お金が欲しければ人を殺そう

@unkman

第1話 1日目...1

『開始15分前ですよ、ミスター・マエシマ。マジでそろそろ起きた方がいいと思うんですが──』


 やる気の感じられない、若い女の声。


 名前を呼ばれたことで前島亮司の意識は覚醒した。空っぽの頭の中へ怒涛の勢いで昨日までの記憶が流し込まれる。脳溢血で倒れた父親の入院費。そのための過剰な労働。堅気の雰囲気ではないバイト先のオーナー。降って湧いたうまい話。三十億円。あからさまな裏。


『このままじゃあ参加すらできずに失格になってしまいますよ。まーそのような退場の仕方はこの催しが始まって以来の快挙ですし、それはそれで大いに盛り上がりそうではあるので、アリかナシかでいえば全然アリなんですけども』


 女に急かされた亮司は頭の中へ消防車から直接放水を食らっているような気分になって、ステンレスパイプの骨組みにマットレスを敷いただけの粗末なベッドから跳ね起きた。


 体を動かそうとして立ち眩みを覚えた。中腰になって壁に手をつき、足元のシーツを蹴り飛ばして目をこする。下地の石膏ボードが剥き出しになった無機質な四角四面の部屋、その隅に置かれたベッドの上に自分が立っていることを認識する。

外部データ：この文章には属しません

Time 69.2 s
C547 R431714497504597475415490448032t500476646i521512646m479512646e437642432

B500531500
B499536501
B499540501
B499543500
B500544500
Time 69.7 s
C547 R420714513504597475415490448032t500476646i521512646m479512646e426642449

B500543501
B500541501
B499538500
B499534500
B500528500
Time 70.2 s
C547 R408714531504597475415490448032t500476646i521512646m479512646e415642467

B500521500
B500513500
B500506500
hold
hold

 昨晩の記憶──灰色の作業着を着たごつい連中に体の自由を奪われ、まるで貨物のような扱いでここまで連れてこられた。


『おお、ようやく目を覚まされたようですね。状況は飲み込めていますか? 私の言葉を理解できているのでしたらチェストを開けて準備に取り掛かってください。迅速にお願いしますよ』


 寝る前には無かったはずの灰色のプラスチックの箱が入り口のドアの近くに置かれていた。亮司は女の声に促されるまま、留め具を外して箱を開ける。箱の中は二つに仕切られていて、片方にはオモチャの銃とヘッドセット、そして肌着が折りたたまれて入っていた。もう片方のエリアには水の入ったペットボトルとパッキングされた携帯食品が詰め込まれている。

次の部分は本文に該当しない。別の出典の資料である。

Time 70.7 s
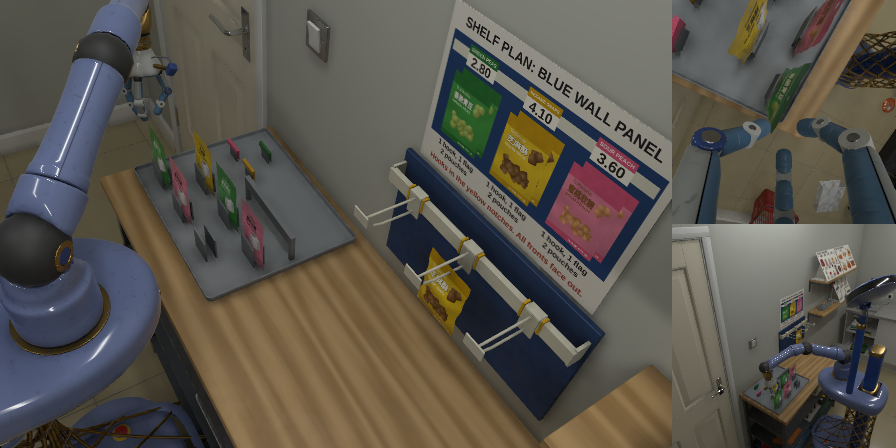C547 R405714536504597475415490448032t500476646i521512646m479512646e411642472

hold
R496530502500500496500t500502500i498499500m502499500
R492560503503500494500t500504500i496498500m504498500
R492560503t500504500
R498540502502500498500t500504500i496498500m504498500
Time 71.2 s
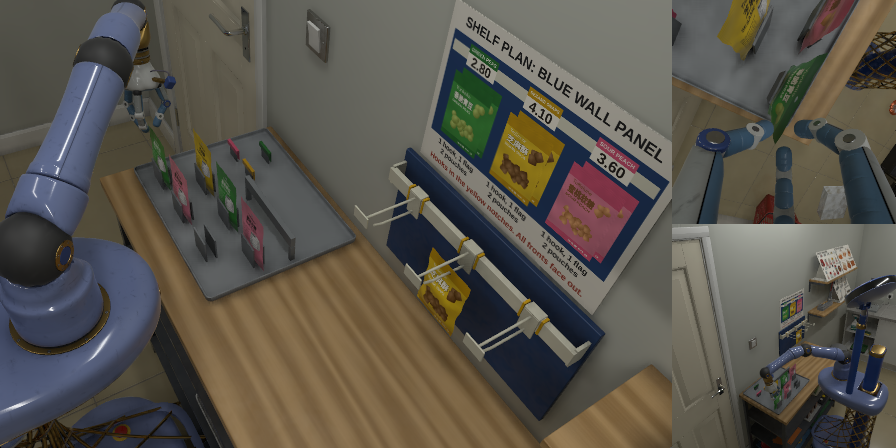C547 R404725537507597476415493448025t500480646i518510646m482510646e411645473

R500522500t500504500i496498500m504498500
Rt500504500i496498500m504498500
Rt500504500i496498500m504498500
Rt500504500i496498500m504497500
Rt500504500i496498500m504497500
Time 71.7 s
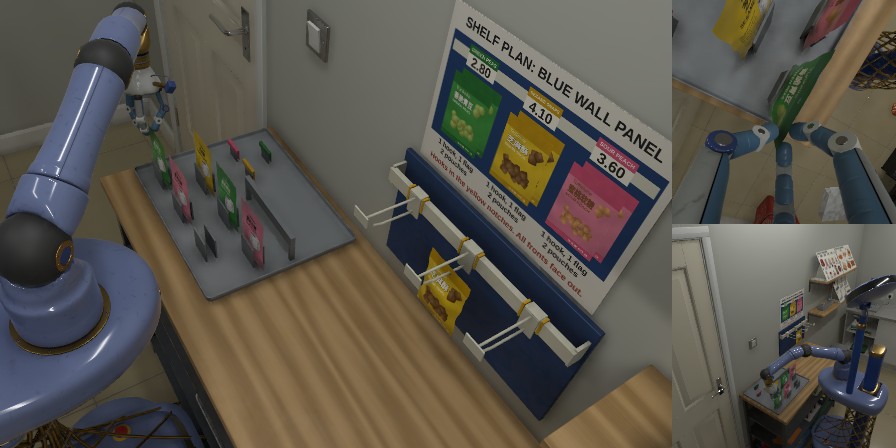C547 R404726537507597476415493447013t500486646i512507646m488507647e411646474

『まずはそのインナーの着用をお願いします。それがゲームに参加するための最低条件となっておりますので』

「っていうかよ、俺に色々指示を出しているあんたはどこの誰なんだ?」

『今回のゲームにおける貴方の専属ナビゲーターです。名前はございませんので好きにお呼び下さって結構ですよ。ご用命とあれば24時間いついかなる時でも質問にお答えする所存です。あ、いまのは単なる意気込みってやつで、実際には休憩したり睡眠とったりするわけなんですが』

「どこから覗いてる?」


 亮司は部屋を見回した。この殺風景な空間には自分一人だけで女の姿など見当たらないし、ベッド以外には家具ひとつ無い。


『天井に隠しカメラが設置されておりまして。見えるでしょうか? ちょうどパネル同士の隙間の部分です』


 言われるまま上に顔を向ける。たしかに、注意して観察すれば不自然な点──カメラのレンズ。あらかじめそこに何かがあることが分かっていなければ見つけられないほど小さなものだ。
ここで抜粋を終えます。